Last year they took a similar approach to raising awareness of disabilities, age, gender reassignment, and mental health, which led them to win the Investors in Diversity award.

They’re also founding members of the London Hospices LGBT Network. “LGBTQ+ within the hospice world is still struggling to find its voice” Dallas says. “Working in hospices we believe that we give great individualised care and we’re accessible to everybody, but there are still some people that don’t feel LGBTQ+ needs to be given any separate attention, due to the religious nature of their hospice, their values, or they think society has moved on. The network provides its members with peer support for going back to their places [of work] and trying to do great things.”

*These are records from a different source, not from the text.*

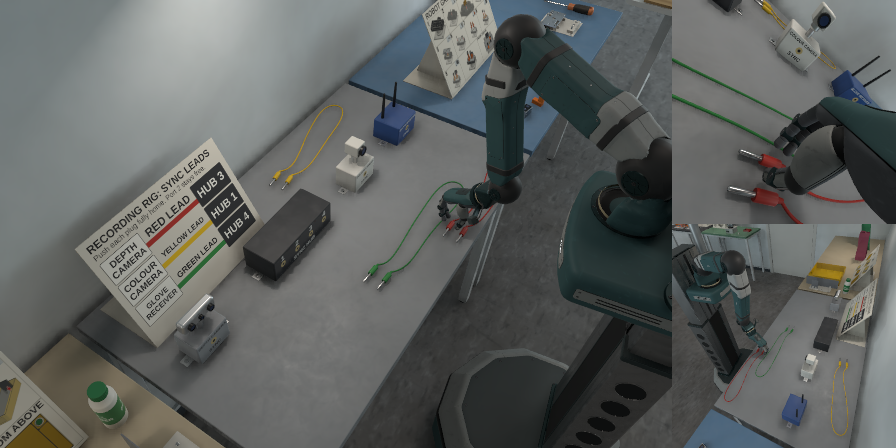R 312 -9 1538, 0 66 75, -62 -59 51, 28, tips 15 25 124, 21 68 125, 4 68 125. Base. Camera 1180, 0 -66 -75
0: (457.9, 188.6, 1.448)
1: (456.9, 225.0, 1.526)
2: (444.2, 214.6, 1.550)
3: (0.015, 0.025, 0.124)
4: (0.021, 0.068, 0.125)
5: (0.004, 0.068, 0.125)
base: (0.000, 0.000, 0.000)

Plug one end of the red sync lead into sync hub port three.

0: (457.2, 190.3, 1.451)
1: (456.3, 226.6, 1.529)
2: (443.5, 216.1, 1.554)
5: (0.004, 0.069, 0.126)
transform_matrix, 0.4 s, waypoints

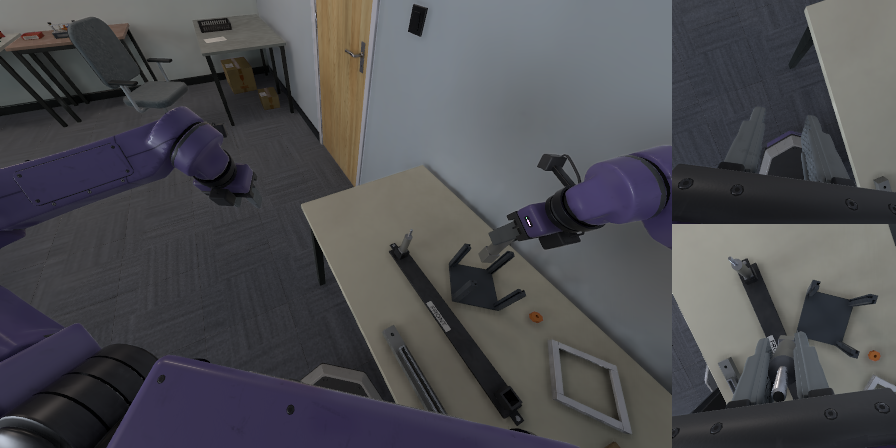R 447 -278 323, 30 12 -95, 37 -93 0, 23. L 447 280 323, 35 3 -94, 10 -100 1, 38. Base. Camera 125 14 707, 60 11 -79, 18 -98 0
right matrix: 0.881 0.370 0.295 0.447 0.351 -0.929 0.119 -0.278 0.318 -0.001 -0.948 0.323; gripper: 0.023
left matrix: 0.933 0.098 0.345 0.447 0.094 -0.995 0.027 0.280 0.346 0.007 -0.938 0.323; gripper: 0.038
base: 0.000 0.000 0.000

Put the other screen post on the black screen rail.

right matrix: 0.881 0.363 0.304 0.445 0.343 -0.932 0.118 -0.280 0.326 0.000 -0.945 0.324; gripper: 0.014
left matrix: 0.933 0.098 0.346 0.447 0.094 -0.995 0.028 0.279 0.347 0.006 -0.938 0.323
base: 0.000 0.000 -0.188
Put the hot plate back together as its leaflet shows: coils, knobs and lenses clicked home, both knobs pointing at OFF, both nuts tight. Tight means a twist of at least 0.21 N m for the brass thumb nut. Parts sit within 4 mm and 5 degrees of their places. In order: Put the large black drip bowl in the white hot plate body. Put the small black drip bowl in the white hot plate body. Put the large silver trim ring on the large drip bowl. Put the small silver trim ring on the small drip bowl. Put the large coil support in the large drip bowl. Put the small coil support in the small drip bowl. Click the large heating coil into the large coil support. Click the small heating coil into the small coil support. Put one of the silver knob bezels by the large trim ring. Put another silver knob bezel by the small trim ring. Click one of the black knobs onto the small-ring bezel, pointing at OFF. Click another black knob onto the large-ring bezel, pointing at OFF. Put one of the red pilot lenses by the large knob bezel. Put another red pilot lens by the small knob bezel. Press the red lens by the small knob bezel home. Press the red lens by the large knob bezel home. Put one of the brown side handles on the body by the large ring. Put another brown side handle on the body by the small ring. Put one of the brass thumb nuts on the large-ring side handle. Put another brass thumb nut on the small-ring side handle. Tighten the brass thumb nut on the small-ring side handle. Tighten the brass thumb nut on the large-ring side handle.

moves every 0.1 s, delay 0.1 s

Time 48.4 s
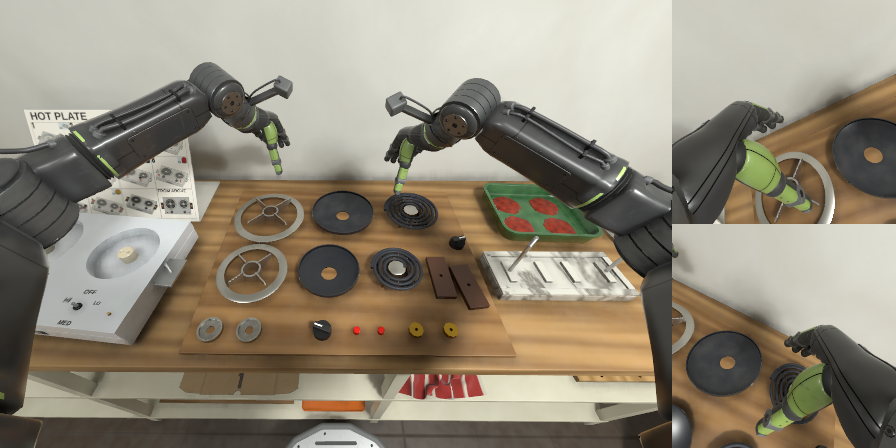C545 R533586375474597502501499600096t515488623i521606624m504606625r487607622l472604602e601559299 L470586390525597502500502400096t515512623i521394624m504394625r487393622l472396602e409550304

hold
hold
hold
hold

“Society has moved on an incredible amount, but we have to be mindful that the vast majority of the people we’re looking after are older, they’ve lived through Section 28, and riots, and through Pride when it was still a political statement. They still live with a fear of discrimination and we have to be mindful that we are still caring for a generation where LGBTQ+ issues are very live.”

“We need to consider individuals as individuals, really call out discrimination and hold ourselves to account for whether we truly are accessible, and are truly acting in non-discriminatory ways through recruitment, our promotional staff, our senior management representative, our board representative. I mean LGBTQ+ but I also mean black and ethnic minority groups, age, gender, other genders. We have to stop assuming that we’re great because people tell us we’re angels in the hospice world. We need to take a critical reflection of ourselves on a regular basis, collect data in a more meaningful way, and use that data to make sure we’re representative of the populations we serve.”